Complete guide for using Synkra AIOX - the AI-Orchestrated System for Full Stack Development.

Version: 2.1.0 Last Updated: 2026-01-28


Quick Start

Prerequisites

Before using AIOX, ensure you have:

  • Node.js version 18.0.0 or higher
  • npm version 8.0.0 or higher
  • Git for version control
  • An AI provider API key (Anthropic, OpenAI, or compatible)

Installation

# New project (Greenfield)
npx aiox-core init my-project

# Existing project (Brownfield)
cd existing-project
npx aiox-core install

First Steps

# Navigate to your project
cd my-project

# List available agents
aiox agents list

# Activate an agent
@dev

# Get help
*help

Core Concepts

Philosophy

"Structure is Sacred. Tone is Flexible."

AIOX provides orchestrated structure while allowing flexibility in communication.
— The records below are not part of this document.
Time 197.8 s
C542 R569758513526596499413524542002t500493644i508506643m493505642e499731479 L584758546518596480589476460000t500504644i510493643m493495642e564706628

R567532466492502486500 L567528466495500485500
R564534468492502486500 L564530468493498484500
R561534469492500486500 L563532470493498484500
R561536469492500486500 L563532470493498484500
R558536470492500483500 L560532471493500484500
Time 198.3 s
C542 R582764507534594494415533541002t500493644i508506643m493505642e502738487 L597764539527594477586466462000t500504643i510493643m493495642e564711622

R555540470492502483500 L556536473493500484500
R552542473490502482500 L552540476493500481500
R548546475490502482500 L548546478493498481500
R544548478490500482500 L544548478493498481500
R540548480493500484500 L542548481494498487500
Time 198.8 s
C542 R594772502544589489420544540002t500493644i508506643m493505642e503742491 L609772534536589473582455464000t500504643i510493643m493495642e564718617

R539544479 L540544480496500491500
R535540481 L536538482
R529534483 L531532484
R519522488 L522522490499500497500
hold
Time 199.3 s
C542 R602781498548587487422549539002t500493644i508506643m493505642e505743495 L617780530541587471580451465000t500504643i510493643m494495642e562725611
This means:

  • Fixed: Template positions, section order, metric formats, file structure, workflows
  • Flexible: Status messages, vocabulary choices, emoji usage, personality, tone

The AIOX Difference

Traditional AI Dev AIOX
Uncoordinated agents 11 specialized agents with clear roles
Inconsistent results Structured workflows with quality gates
Context lost between sessions Persistent memory and learning
Reinventing the wheel Reusable tasks, workflows, and squads

Agents

AIOX includes 11 specialized agents, each with a distinct role and personality:

Agent ID Archetype Responsibility
Dex @dev Builder Code implementation
Quinn @qa Guardian Quality assurance
Aria @architect Architect Technical architecture
Nova @po Visionary Product backlog
Kai @pm Balancer Product strategy
River @sm Facilitator Process facilitation
Zara @analyst Explorer Business analysis
Dara @data-engineer Architect Data engineering
Felix @devops Optimizer CI/CD and operations
Uma @ux-expert Creator User experience
Pax @aiox-master Orchestrator Framework orchestration

Agent Activation

# Activate an agent using @ syntax
@dev                # Activate Dex (Developer)
@qa                 # Activate Quinn (QA)
@architect          # Activate Aria (Architect)
@aiox-master        # Activate Pax (Orchestrator)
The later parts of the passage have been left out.